Although the opening of One Battle After Another seems rooted in revolutionary themes—taking aim at banks and politicians from the 2008 financial crisis to today’s political climate—the story’s beginnings were, in some ways, quite different.

PTA based the movie off of the 1990 novel ‘Vineland’ by Thomas Pynchon, which begs the question, Where did the 1960s revolutionaries go? It’s a look into the transformation of the 1960s counterculture through Nixon and the War on Drugs and into the early 1980s.

While it feels like a satire or reflection on the United States of 2025, One Battle After Another is an idea that’s been stewing for decades.

“This story could be told 20 years ago. This story could be told in the Middle Ages. You could take this story and put it in space. The biggest mistake I could make in a story like this is to put politics up in the front,” Anderson says in his Los Angeles Times interview. “That has a short shelf life. To sustain a story over two hours and 40 minutes, you have to care about the characters and take those big swings in terms of the emotional arcs of people and their pursuits and why you love that person and why you hate this person. That’s not a thing that ever goes out of fashion. But neither does fascism and neither does people doing bad shit to other people. Unfortunately, that doesn’t go out of style, either. That’s just how we humans are.”

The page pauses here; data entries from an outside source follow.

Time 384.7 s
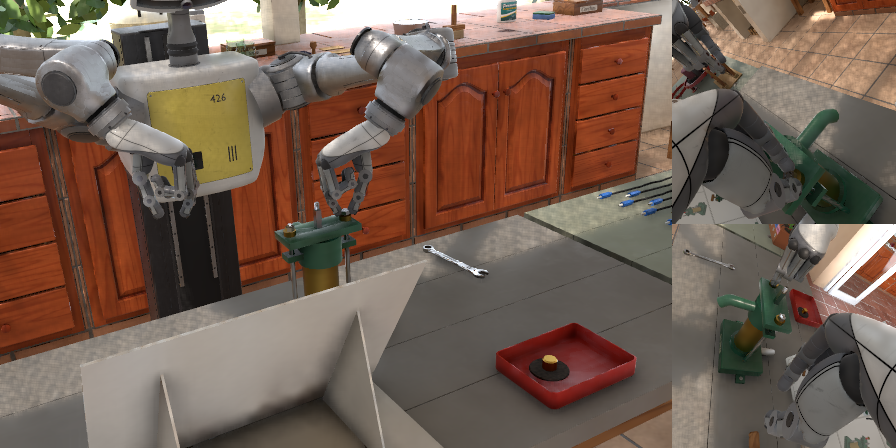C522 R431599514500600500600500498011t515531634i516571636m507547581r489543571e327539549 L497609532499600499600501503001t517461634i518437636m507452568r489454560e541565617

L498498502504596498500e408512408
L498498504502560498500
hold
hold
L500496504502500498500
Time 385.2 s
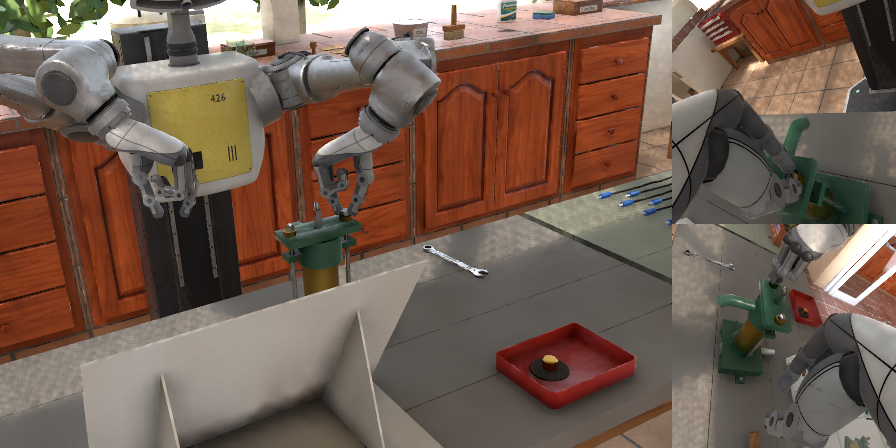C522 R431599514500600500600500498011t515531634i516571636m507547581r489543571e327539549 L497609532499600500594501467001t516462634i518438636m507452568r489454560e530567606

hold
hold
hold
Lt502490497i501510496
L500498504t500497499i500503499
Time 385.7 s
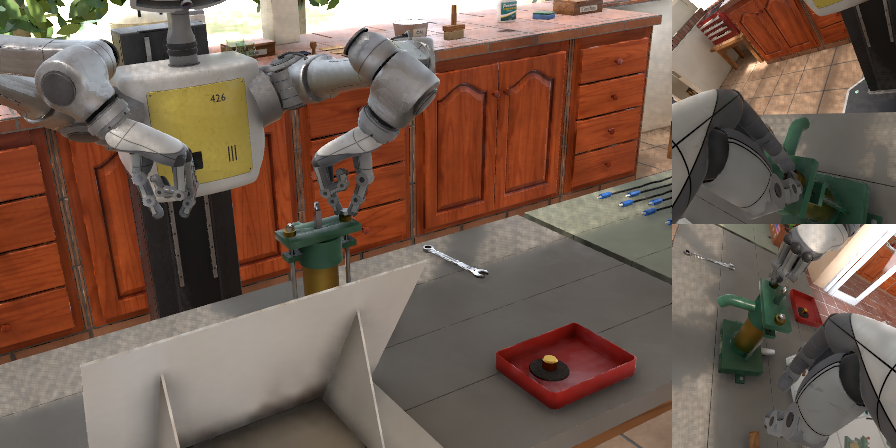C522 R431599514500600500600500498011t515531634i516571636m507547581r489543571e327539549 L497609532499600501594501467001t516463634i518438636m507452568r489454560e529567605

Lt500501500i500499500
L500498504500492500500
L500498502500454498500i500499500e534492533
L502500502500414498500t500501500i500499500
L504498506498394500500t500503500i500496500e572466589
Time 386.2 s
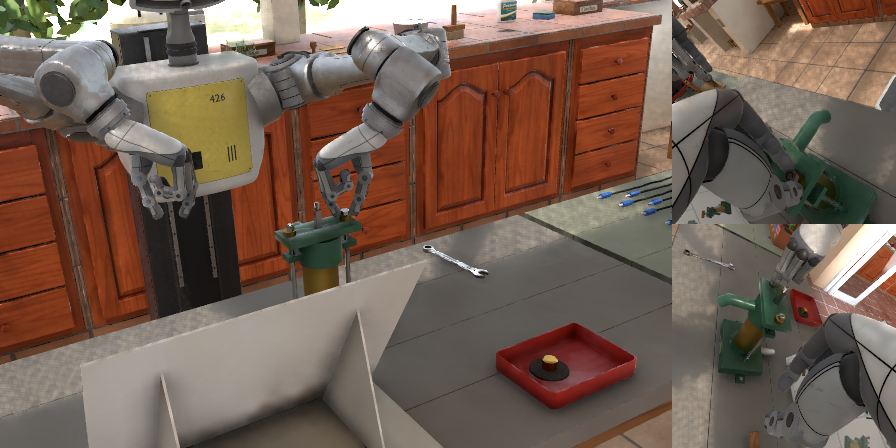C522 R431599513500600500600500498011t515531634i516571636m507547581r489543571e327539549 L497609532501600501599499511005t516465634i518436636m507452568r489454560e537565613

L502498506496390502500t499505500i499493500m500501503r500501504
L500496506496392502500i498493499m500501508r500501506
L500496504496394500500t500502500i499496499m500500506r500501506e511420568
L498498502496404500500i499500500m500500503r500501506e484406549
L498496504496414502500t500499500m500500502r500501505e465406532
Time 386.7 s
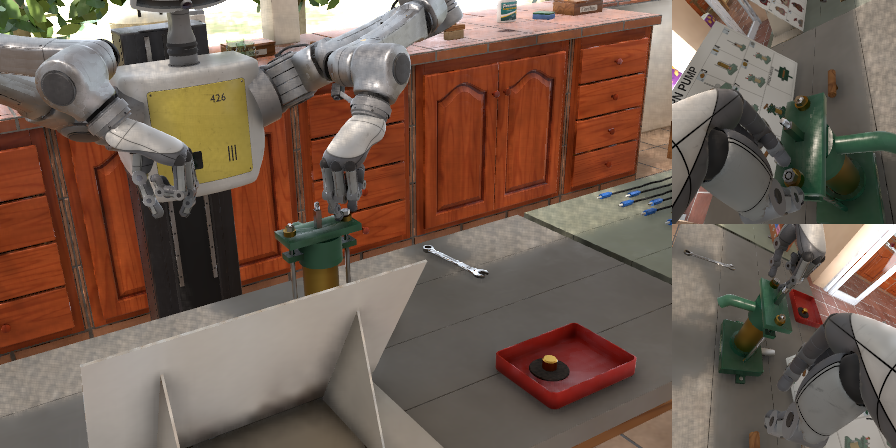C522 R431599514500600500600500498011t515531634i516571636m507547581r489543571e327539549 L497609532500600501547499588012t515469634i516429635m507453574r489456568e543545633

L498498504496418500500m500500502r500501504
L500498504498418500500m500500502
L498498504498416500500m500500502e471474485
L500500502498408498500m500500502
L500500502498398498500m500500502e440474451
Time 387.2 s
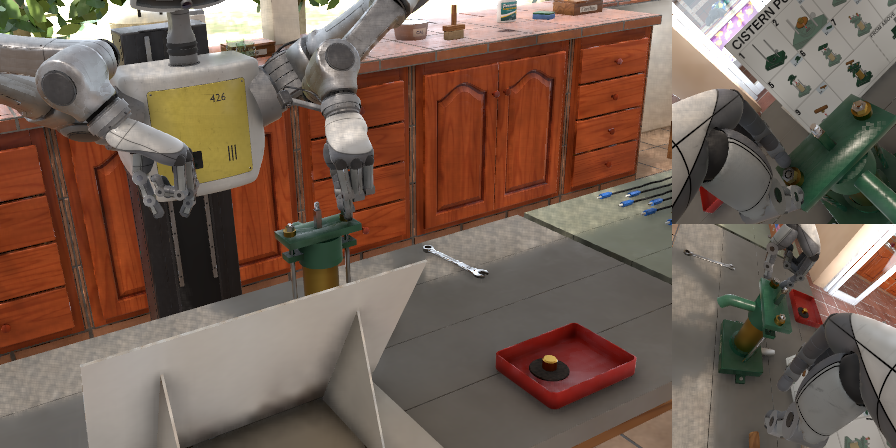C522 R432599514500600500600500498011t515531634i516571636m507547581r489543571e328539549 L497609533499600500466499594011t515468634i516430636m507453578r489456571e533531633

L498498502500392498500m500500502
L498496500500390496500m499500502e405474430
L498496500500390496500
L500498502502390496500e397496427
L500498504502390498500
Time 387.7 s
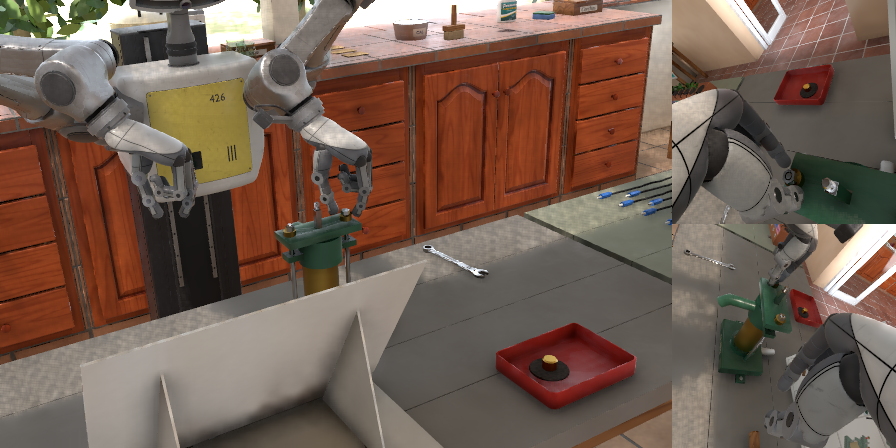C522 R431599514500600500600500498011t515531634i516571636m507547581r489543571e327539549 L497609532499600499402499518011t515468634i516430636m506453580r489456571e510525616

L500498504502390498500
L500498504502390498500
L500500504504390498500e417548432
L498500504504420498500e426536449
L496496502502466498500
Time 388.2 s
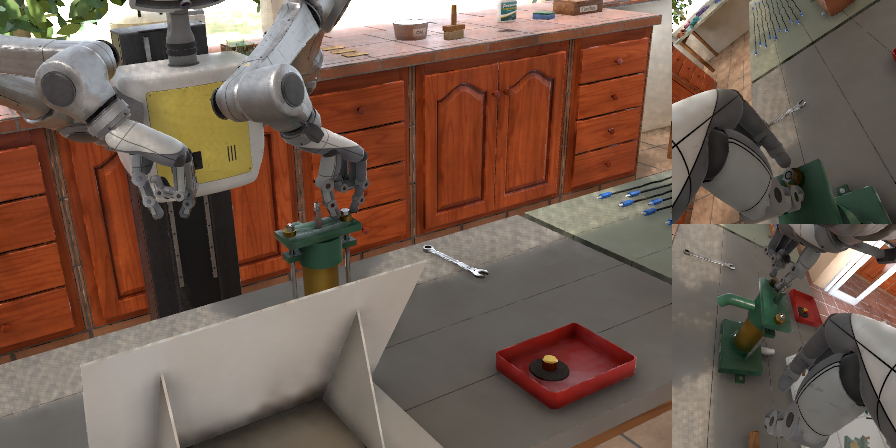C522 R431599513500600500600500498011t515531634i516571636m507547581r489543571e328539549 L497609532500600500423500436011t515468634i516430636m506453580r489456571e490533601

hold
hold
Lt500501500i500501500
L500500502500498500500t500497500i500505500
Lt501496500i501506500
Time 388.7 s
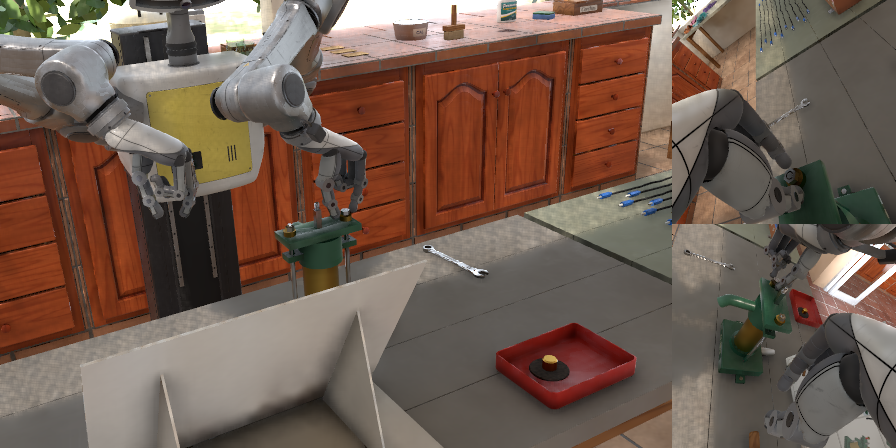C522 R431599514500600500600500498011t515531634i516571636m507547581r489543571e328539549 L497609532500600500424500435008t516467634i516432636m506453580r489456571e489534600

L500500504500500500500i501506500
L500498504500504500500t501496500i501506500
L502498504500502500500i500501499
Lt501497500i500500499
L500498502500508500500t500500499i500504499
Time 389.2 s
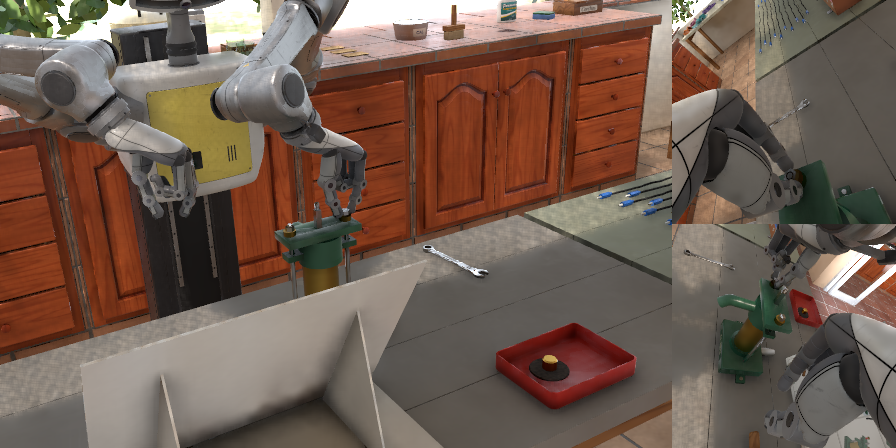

“When films preach, I stop listening,” PTA says in his Esquire interview. “It’s impossible to keep pace with the state of the world—this is why it’s best to focus on the things that never go out of style. You can figure out what never goes out of style by realizing what in a story is going to be the thing an audience really cares about. Our question is: Can a father find his daughter?”

PTA has been asking these questions since early on in his career. For Boogie Nights, it was all about figuring out what it means to be family. For There Will Be Blood, it’s about how far you would go for success.

Screenwriters should break this down to terms this simple in the script. You can talk about Terminator 2: Judgement Day as an epic science fiction film about machines taking over the world, but at its core, isn’t it just a mom trying to find and protect her son? Then throw everything you can at trying to stop that from happening.

Julianne Moore and Mark Wahlberg in 'Boogie Nights'

The Big, Personal Story

PTA does two things really well: tell big stories and tell personal stories.

If you’ve ever watched one of his ensemble pieces, you’ll discover how personal the stories are in spite of how big the story wants to be. Look at Magnolia, PTA’s love letter to the San Fernando Valley. The stories are wide and varied, including a hopeless romantic cop, a misogynistic self-help guru, and a gold digger facing her demons and infidelities, to name a few. It’s a story about the San Fernando Valley, where PTA was raised and a place he has a fondness for. He made it personal to what he saw in the Valley.

Another movie that follows in this vein is Licorice Pizza, which is a rom-com looking at the 1970s in, yep, the San Fernando Valley. Let’s not forget this is where Boogie Nights takes place as well – the Valley.

PTA doesn’t shy away from his home (born and raised in Studio City) as he uses his own personal history in how he tells the story. This is quite common too – John Hughes was from the Chicago suburbs where most of his films take place. And rarely will you find a Woody Allen movie taking place outside of New York (until he went to Europe). Filmmakers can use the place they came from as settings for their movies – it adds authenticity. 

One Battle After Another is a big movie that also feels personal. That’s because PTA saw in the story a father who cared deeply for his daughter and wanted to help her. PTA, like many times before, has created a group of characters who are far from perfect and often sabotage their own well-being, ensuring there is depth and meaning in all of them, and that each has a purpose within the story.

Watching his movies like There Will Be Blood, Phantom Thread, Magnolia and many more can inspire you to create a unique story of your own. And don’t worry about “borrowing” some of his ideas – all the greats do it.